Building a pyramid involves determining which features are visible at which scale.

At each level of the pyramid, a new set of features must be added to the visible set. There are a number of algorithms that could be used to realize this. They all follow more or less the same pattern:

request = ...;
features = get features in request.bbox;

for f in features

    if show( f,request ) then
         output.add( f );
    end

end

Where show is a function which does the actual work to determine if a feature should be visible at a particular scale / resolution.

Attribute Weighting

This algorithm involves using a particular attribute in the dataset to determine if a feature is visible or not. The inputs to the algorithm are:

  • the attribute
  • the minimum and maximum values of the attribute
  • a max number of resolutions to support
min = min value of "foo"
max = max value of "foo"

function show(feature,request) {
   v = feature.foo;
   res = request.resolution;
   vres = v / (max - min) * numberOfResolutions;

   return vres > res;
}

This algorithm has the benefit of being simple to implement. However the implementation above is somewhat naive, in that it assumes an even distribution of the value of an attribute between its minimum and maximum values. A better version of the algorithm would calculate the actual distribution.

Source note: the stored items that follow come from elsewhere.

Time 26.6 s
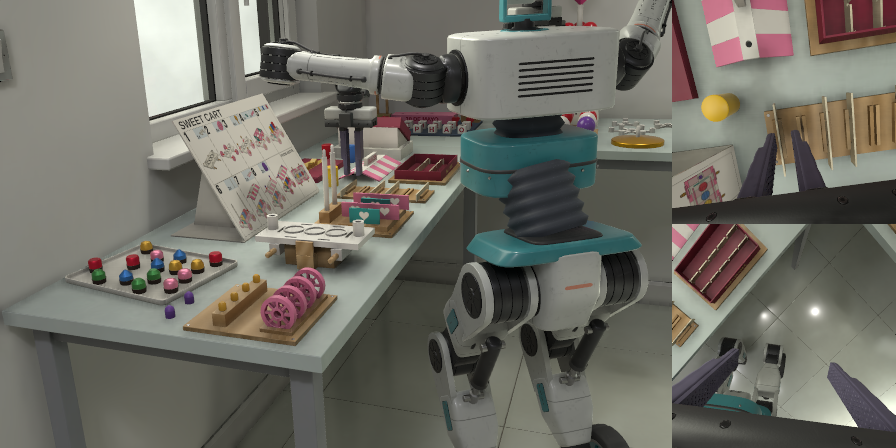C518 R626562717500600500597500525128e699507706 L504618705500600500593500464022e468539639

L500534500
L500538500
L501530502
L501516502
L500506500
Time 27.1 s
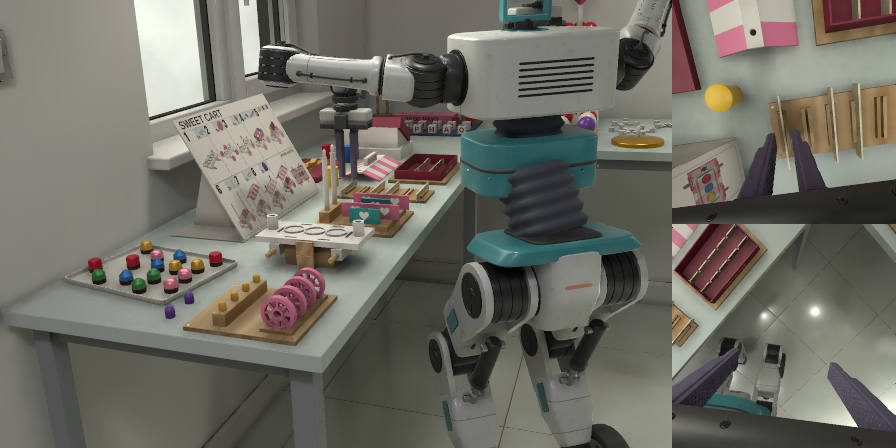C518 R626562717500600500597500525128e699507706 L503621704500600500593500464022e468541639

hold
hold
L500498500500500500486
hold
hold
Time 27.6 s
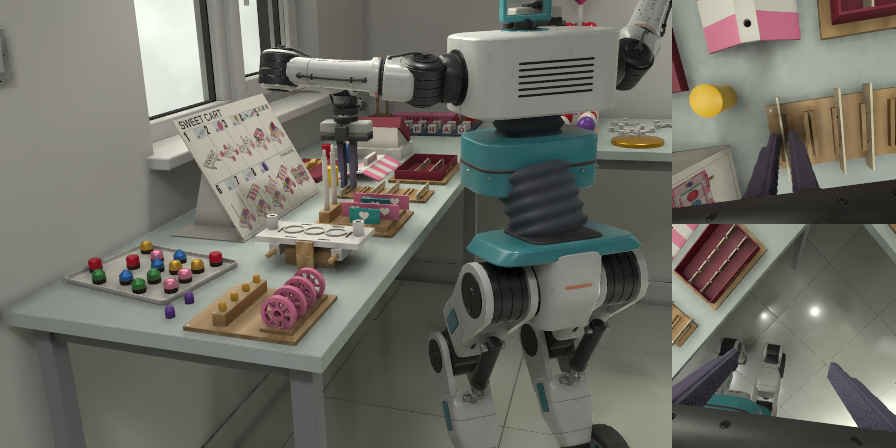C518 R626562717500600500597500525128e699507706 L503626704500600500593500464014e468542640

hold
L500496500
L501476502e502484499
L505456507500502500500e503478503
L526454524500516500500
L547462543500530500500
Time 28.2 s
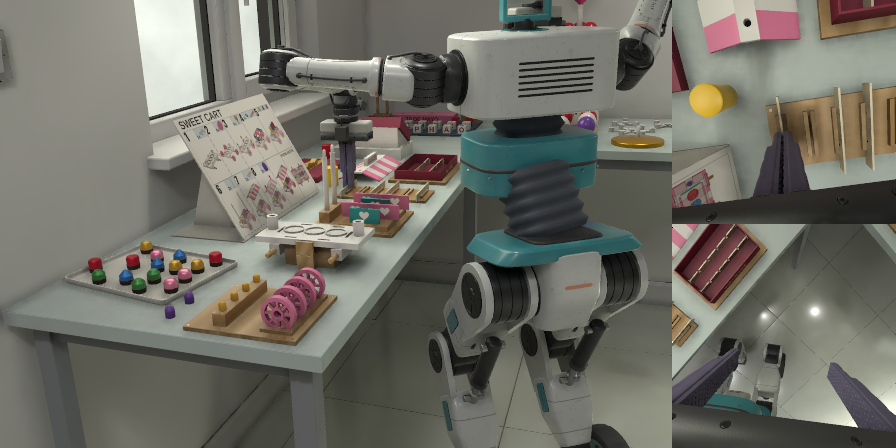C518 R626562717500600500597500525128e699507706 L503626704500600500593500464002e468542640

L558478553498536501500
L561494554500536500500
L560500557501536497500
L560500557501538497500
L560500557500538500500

It would be possible to approximate the distribution function of the values with a histogram. Using the histogram a better mapping function could be used to map values to resolutions. This would lead to a better streaming effect.

SLD ScaleDenominator

This problem is the same as the one users who want to do scale dependent mapping face. SLD has the ability to specify a set of scales, and for each scale a filter specifying which features in a dataset are visible at that scale.

This algorithm is already implemented and is what our kml outout does by default. The downside is that it puts the burden on the user to set up the SLD properly, which without a decent editor, is not easy chore.

Geometry Properties

One possible method could be to use properties of the geometry (area,length,etc...) to determine if should be visible at a particular resolution. This algorithm would have the benefit of placing no burden on the user, but it would be a heuristic, and not always accurate.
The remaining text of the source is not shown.